Table 1 Variance components (expressed as a proportion of the phenotypic variance) for milk production per lactation at 305 days of the Holstein cattle in the Granados herd, Peru 

Source: Elaborated by the authors

Heritability (h2) estimated for MP in the Granados herd was 0.16 with a standard error (S.E.) of 0.03, which means that 16 % of the variation in milk production is due to the additive genetic variation and the rest (84 %), to the genetic variation of dominance, epistatic, and environmental variance. Falconer and Mackay (1996) reported that h2 expresses the degree to which phenotypes are determined by genes passed down from their parents. This value is lower than that reported by Arango and Echeverri (2014), Galeano and Manrique (2010), and Palacios et al. (2001), who obtained for the same characteristic, h2 values of 0.19 (0.00), 0.35 (0.06), and 0.26 (0.09), respectively. González et al. (2009) estimated an h2 of 0.14 (0.02) using ASReml, and indicated that higher values are obtained using the derivative-free restricted maximum likelihood (DFREML) and Bayesian methods. However, the h2 obtained in the current study is similar to the one reported by Corrales et al. (2011) and Hernández et al. (2011) with values of 0.17 (0.00) and 0.15 (0.01), using DFREML and ASReml, respectively.

The estimated repeatability (r) was 0.28 (S.E. 0.025), indicating that 28 % of the variation in MP is due to the effect of genetics and the permanent environment, and 72 %, to the temporary environment. This value was lower compared to the one obtained by Galeano and Manrique (2010) and Hernández et al. (2011), who reported values higher than 0.40. The low values of these parameters may be due to the scarce productive information recorded per animal and the lack of adjustment before applying the model. However, it should be considered that both heritability and repeatability are not universal parameters; that is, they depend on the population, since both the variance of additive and non-additive genetic effects and the variance of the environment are specific to each population (Quijano & Echeverri, 2015).

Estimated breeding values of females

Of the 2,590 evaluated females from the Granados herd, only 755 are currently kept alive; of these, 381 (50.5 %) are cows with more than one lactation, and 374 (49.5 %) are young animals. The estimated breeding values (EBV) for live cows had an average of +200.9 (S.E. 16.1 kg), with a minimum value of -510.6 and a maximum value of +1,190; furthermore, 72 % of the animals had positive values. The average accuracy for the EBV was 33 %, varying from 10 % to 51 %, due to the variation in the amount of milk production and genealogical data per cow (Vargas & Gamboa, 2008). An alternative that allows improving the accuracy of the genetic evaluation is to use Test-Day models, since individual data are utilized per day and not for total lactation (Kaygisiz, 2013).

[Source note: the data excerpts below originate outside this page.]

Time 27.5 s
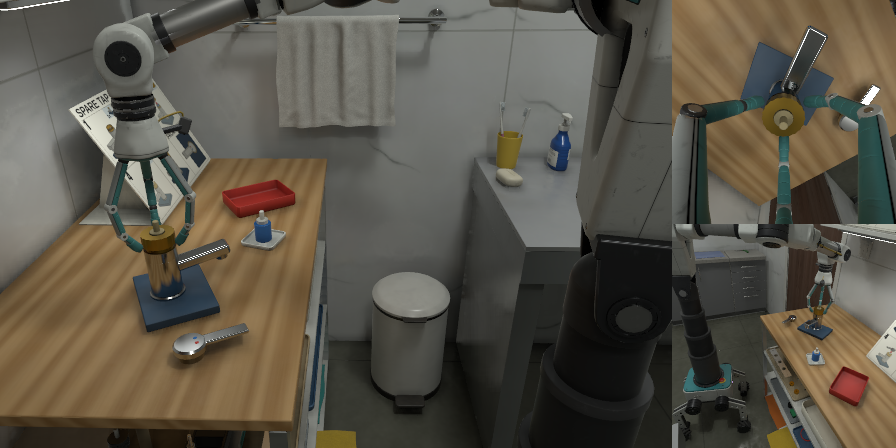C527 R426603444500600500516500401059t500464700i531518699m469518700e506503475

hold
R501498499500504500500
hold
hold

The relative frequency of live cows according to their EBV, where 25 % had values for milk production lower than or equal to -27.02, 50 % had values lower than or equal to +197.4, and 75 % had values lower than or equal to +426.4 as shown in figure 1.

Source: Elaborated by the authors

Figure 1 Relative frequency of live cows according to their estimated breeding values 

The EBV for live calves had an average of +148.7 (S.E. 9.7 kg) with a minimum value of -362.5 and a maximum of +943.4. Of the 374 young females, 78 % of the animals had positive values. The relative frequency of live calves according to the EBV, where 25 % of them had values for milk production lower than or equal to +22.04, 50 % had lower than or equal to +139.5, and 75 % have lower than or equal to +263.9 as shown in figure 2. A higher percentage of animals with positive genetic values were observed in recent years, indicating the presence of young females that are available to be selected.

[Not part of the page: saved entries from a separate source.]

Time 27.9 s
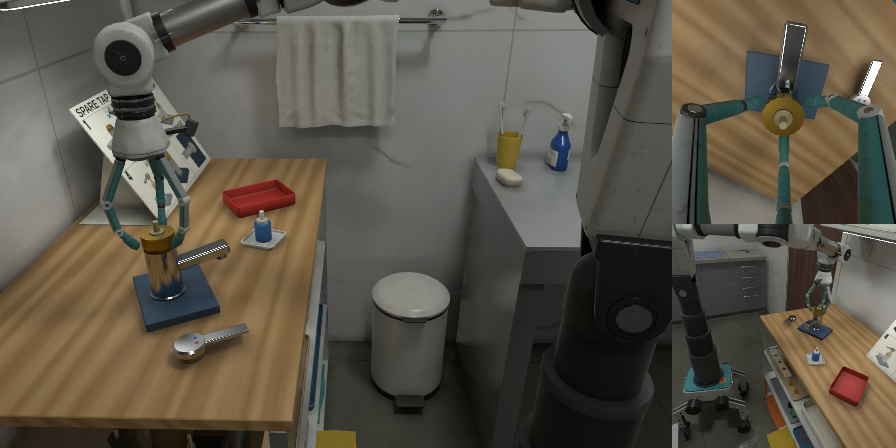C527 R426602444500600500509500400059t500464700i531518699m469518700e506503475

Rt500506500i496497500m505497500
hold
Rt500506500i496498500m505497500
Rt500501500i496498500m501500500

Source: Elaborated by the authors

Figure 2 Relative frequency of live calves according to their estimated breeding values 

The EBV of the Granados herd cows decreased from an average of +197 kg of milk in 1999 to +164 kg in 2017, with an average change of -33 kg in this 18-year-period. The EBV for MP of cows has shown an annual decrease estimated by regression of -2.4 kg/year (S.E. 2.1) in the 1999-2017 period (figure 3), being a negative value, which does not contribute to a high increase for MP, because the selection of bulls was based on type and MP traits.

Genetic trends superior to those estimated in this study for Holstein cows were reported by the CDCB in the USA, with a positive trend for MP of 75 pounds/year (+34.3 kg/year). Other authors, such as Vargas and Gamboa (2008) in Costa Rica, recorded an increase of 6.7 kg/year in a 22-year-period for Holstein cattle. Toledo et al. (2014) in Mexico, estimated an increase of +30 kg of milk per year; Haiduck et al. (2019) in Brazil, found a trend of +17.5 kg/year, and Chegini et al. (2013) in Iran, obtained +21 kg of milk per year. These results may be due to the use of bulls of higher genetic value for this trait, selected based on the environment in which production occurs in these countries. In the Granados herd, the selection was made considering other traits, such as conformation and type, in addition to milk production, which can generate a low tendency for this trait. Hossein-Zadeh (2011) conducted an investigation in Iran during the years 1990 to 2007 and obtained a genetic trend of + 4.2 kg of milk per year, attributing the low values to the low use-frequency of proven bulls and positive for milk production.

Source: Elaborated by the authors

Figure 3 Genetic trend in milk production at 305 days for Holstein cows from the Granados herd, Peru (1999-2017) 

In Turkey, Katok and Yanar (2012) and Sahin et al. (2012) evaluated Holstein cattle, finding a genetic trend of +3.7 kg/year and -2.46 kg/year, respectively. These low values are due to the selection of bulls based on pedigree records and phenotypic observations rather than on more reliable breeding value estimates such as performing tests; meanwhile, in the Granados herd, the selection of bulls is done by phenotype and considering the genetic evaluations from other countries. Therefore, the genetic change was low because evaluations carried out in different conditions to the ones of the herd were considered, as the improvement objective was not only milk production and, probably, the limited amount of data and the statistical model used in this research.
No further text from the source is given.